That song is so fucking Texas it's not even funny. Except it is.
God. With these phones Jon and I are those poeple.
[NAFDA] Spike-centric discussion. Lusty, lewd (only occasionally crude), risqué (and frisqué), bawdy (Oh, lawdy!), flirty ('cuz we're purty), raunchy talk inside. Caveat lector.
That song is so fucking Texas it's not even funny. Except it is.
God. With these phones Jon and I are those poeple.
Gah, Sumi. That's rough.
On a completely rediculous note, Dallas got groomed: [link]
On a completely rediculous note, Dallas got groomed
Aww.
Hell. Just subluxed a rib. I hate that feeling.
On a completely rediculous note, Dallas got groomed
PUPPEH!!!!!
Also, folks, I was serious that I'm not topic-flouncing as much as reining myself in. But I am reading along and mulling everything over, and grateful for the conversation.

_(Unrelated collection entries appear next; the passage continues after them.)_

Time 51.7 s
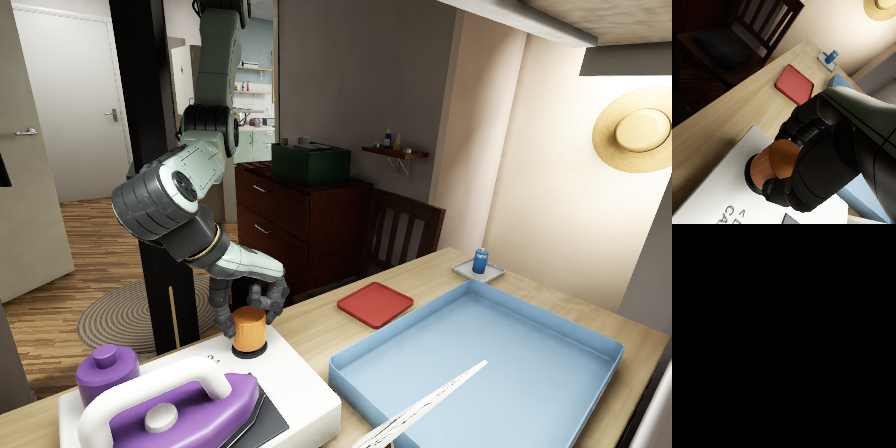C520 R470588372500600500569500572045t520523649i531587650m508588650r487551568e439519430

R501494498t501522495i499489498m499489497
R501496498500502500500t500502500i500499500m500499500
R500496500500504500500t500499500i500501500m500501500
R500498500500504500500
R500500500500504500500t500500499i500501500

I always feel, as a sort of theist/agnostic/whatever, that I wished i believed in prayer and religion. It seems comforting and helpful, but I would feel like a big old hypocrite if I tried to belong to a church. In fact, I sort of always wanted to be a nun, because I think I would like study and ministering to the poor and sick, and a life that is regulated and calm but where you could fight for things for others. And I do believe that Jesus's teachings, whether he really thought them up or not, are something to aspire to-- "If a man asks for your shirt, give him him your coat as well."-- that is a good thing.
I'm with Sophia. Well, except for wanting to be a nun.
Tep, I hope you know that even if this is a touchy issue, I really respect your opinions.
Sometimes I wish I believed. Howling void and all. But I have to admit I don'tm
I love that this is a place where I can talk about it.
I saw a documentary a while back with a scene in which this one guy, an atheist, talked about the morning his son was born, and how he drove towards Jerusalem soon after and the sun was rising and it was all so beautiful and in that moment he found it tempting to give thanks to Someone for it all, but that would have been inconsistent with his beliefs. I'm not explaining it well - it's a really moving scene that has given me a lot of admiration for committed atheists. It's so much easier for me to be agnostic. But I am really comfortable with not knowing and ambiguity, so that is where I naturally end up. It is obviously not for everybody, or even most people.
I had a point, but I think I lost it.